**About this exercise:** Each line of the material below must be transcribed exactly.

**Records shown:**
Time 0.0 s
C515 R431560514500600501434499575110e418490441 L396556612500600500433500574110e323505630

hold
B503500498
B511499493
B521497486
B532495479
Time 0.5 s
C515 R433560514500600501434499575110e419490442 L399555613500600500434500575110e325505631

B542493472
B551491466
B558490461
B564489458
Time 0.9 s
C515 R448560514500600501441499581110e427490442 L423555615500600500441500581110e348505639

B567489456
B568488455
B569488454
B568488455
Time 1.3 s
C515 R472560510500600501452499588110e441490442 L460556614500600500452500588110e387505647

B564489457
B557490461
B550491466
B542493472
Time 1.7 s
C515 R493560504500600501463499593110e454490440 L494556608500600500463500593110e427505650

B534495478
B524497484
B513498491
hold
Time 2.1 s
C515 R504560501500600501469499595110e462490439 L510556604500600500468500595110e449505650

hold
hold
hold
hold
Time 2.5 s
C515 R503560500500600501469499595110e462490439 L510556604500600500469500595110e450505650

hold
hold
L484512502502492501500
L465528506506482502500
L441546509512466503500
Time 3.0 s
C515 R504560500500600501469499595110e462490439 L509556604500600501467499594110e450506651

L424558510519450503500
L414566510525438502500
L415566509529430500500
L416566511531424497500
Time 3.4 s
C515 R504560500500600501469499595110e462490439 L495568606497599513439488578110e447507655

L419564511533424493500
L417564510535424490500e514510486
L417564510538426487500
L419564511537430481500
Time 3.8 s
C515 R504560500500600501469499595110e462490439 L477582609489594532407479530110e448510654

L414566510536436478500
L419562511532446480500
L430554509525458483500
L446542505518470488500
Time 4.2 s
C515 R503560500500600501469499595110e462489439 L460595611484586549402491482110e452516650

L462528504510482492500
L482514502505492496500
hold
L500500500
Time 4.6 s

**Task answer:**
Time 0.0 s
C515 R431560514500600501434499575110e418490441 L396556612500600500433500574110e323505630

hold
B503500498
B511499493
B521497486
B532495479
Time 0.5 s
C515 R433560514500600501434499575110e419490442 L399555613500600500434500575110e325505631

B542493472
B551491466
B558490461
B564489458
Time 0.9 s
C515 R448560514500600501441499581110e427490442 L423555615500600500441500581110e348505639

B567489456
B568488455
B569488454
B568488455
Time 1.3 s
C515 R472560510500600501452499588110e441490442 L460556614500600500452500588110e387505647

B564489457
B557490461
B550491466
B542493472
Time 1.7 s
C515 R493560504500600501463499593110e454490440 L494556608500600500463500593110e427505650

B534495478
B524497484
B513498491
hold
Time 2.1 s
C515 R504560501500600501469499595110e462490439 L510556604500600500468500595110e449505650

hold
hold
hold
hold
Time 2.5 s
C515 R503560500500600501469499595110e462490439 L510556604500600500469500595110e450505650

hold
hold
L484512502502492501500
L465528506506482502500
L441546509512466503500
Time 3.0 s
C515 R504560500500600501469499595110e462490439 L509556604500600501467499594110e450506651

L424558510519450503500
L414566510525438502500
L415566509529430500500
L416566511531424497500
Time 3.4 s
C515 R504560500500600501469499595110e462490439 L495568606497599513439488578110e447507655

L419564511533424493500
L417564510535424490500e514510486
L417564510538426487500
L419564511537430481500
Time 3.8 s
C515 R504560500500600501469499595110e462490439 L477582609489594532407479530110e448510654

L414566510536436478500
L419562511532446480500
L430554509525458483500
L446542505518470488500
Time 4.2 s
C515 R503560500500600501469499595110e462489439 L460595611484586549402491482110e452516650

L462528504510482492500
L482514502505492496500
hold
L500500500
Time 4.6 s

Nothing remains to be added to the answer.